Combien de neurones devons-nous solliciter pour lire
une phrase ? Cette tâche, simple en apparence, mobilise de nombreux neurones
dans des parties du cerveau éloignées les unes des autres. Comment alors mettre
en commun l’activité de ces différents neurones pour déchiffrer les mots, leur
donner un sens et comprendre une phrase ? A Lyon, l’équipe Inserm dirigée par
Jean-Philippe Lachaux au sein de l’Unité Inserm 1028 "Centre de recherche
en Neurosciences" a mis en évidence la façon dont ces différentes parties
du cerveau dialoguent à distance.
Ces travaux sont publiés dans la revue The Journal
of Neuroscience
Pour lire et comprendre une phrase comme celle-ci,
plusieurs régions de notre cerveau doivent intervenir pour reconnaitre le sens
de chaque mot, leur associer une forme sonore et construire progressivement le
sens du texte.
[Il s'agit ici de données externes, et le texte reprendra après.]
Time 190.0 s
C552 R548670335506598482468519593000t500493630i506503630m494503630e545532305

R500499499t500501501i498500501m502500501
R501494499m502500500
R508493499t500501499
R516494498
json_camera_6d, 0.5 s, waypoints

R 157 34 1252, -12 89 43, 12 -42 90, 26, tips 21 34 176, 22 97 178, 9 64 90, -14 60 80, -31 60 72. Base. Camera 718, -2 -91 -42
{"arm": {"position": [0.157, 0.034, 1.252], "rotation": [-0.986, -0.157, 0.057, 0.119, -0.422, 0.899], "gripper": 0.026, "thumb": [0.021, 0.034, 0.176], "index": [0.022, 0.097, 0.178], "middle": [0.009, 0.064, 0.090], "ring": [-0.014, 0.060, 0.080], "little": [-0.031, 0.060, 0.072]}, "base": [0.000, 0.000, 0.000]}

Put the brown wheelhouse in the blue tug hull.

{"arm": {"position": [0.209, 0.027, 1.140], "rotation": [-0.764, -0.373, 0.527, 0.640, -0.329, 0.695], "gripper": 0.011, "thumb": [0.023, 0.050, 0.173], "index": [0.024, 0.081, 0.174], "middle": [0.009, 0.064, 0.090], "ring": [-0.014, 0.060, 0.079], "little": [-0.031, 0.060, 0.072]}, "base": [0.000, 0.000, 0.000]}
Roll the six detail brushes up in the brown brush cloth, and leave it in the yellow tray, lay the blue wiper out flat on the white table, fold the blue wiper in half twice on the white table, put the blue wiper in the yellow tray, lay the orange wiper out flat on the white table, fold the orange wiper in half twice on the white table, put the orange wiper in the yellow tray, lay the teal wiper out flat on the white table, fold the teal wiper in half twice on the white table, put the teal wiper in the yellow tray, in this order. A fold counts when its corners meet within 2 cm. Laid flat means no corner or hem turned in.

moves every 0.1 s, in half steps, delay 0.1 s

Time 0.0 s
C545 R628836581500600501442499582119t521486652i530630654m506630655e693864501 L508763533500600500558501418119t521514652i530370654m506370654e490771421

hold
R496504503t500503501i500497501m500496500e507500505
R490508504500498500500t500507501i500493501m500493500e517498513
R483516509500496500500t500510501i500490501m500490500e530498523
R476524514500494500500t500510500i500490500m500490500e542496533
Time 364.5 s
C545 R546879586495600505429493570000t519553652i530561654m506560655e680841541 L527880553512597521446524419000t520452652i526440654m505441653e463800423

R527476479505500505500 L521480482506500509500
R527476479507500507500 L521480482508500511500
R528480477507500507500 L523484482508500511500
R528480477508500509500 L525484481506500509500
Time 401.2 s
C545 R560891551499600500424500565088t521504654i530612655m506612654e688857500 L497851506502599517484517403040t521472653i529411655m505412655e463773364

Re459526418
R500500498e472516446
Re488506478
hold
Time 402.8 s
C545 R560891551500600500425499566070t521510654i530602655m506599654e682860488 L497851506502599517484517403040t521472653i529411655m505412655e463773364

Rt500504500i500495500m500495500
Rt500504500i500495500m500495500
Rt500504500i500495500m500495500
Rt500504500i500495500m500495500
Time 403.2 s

Chaque région a plus spécifiquement en charge un aspect de la
lecture, mais aucune ne travaille seule dans son coin. Le travail se fait à
plusieurs grâce à des interactions intenses permettant à chaque aire cérébrale
d’échanger avec les autres à longue distance. Comme souvent dans le cerveau, le
tout est plus que la somme des parties. Il restait toutefois une zone d’ombre
importante dans la compréhension de ces mécanismes : la forme prise par ces
interactions neuronales à longue distance. Sans cette donnée essentielle, il
n’était pas possible de savoir, dans le cerveau, qui travaille avec qui et à
quel moment, ni pendant la lecture ni d’ailleurs pendant aucune autre activité
cognitive.
Des chercheurs de l’Inserm au sein Centre de
Recherche en Neurosciences de Lyon, du Collège de France et du C.H.U de
Grenoble viennent d'observer pour la première fois ces interactions neuronales.
Pour y parvenir, les groupes dirigés par Jean-Philippe Lachaux, Alain Berthoz
et Philippe Kahane ont mesuré directement l'activité électrique produite par
les neurones dans le cerveau de personnes occupées à lire. Les résultats
montrent que les composantes rapides de l'activité neuronale mesurée dans les
aires de la lecture varient de façon corrélée lorsque ces dernières doivent
interagir, notamment lors de l'accès au sens du texte.
Ces composantes rapides, qualifiées d'activité gamma
avaient déjà été signalées par cette même équipe comme étant d'excellents
'biomarqueurs' du traitement de l'information dans le cortex : elles
n'apparaissent effectivement au sein d'une population neuronale que lorsque
celle-ci participe à l'activité cognitive du moment. Cette découverte laissait
présager que lorsque deux régions cérébrales communiquent pour traiter
conjointement une information, l'activité gamma que l'on peut y mesurer varie
de la même façon dans le temps. C'est précisément ce qu'a montré cette étude.
Bien que ces conclusions ne concernent que la lecture pour l'instant, la même
signature devrait permettre de suivre le dialogue entre les différentes parties
du cerveau lors d’états cognitifs très divers, car les communications
neuronales à distance semblent jouer un rôle central dans toute la cognition
humaine, pour former une perception cohérente et intelligible du monde qui nous
entoure.
Ces recherches devraient également fournir de
nouvelles clefs pour comprendre, entre autres, les déficits cognitifs associés
à de nombreuses pathologies neurologiques, comme l'épilepsie.
Dans le cerveau d’une personne occupée à lire,
plusieurs régions cérébrales interagissent pour accéder au sens du texte. Ces
interactions viennent d’être observées pour la première fois sous la forme de
corrélations fortes entre les fluctuations de l’activité électrique haute
fréquence produite par les neurones pendant l’analyse de chaque phrase (ici
entre l’activité des régions frontales et temporales de l’hémisphère gauche).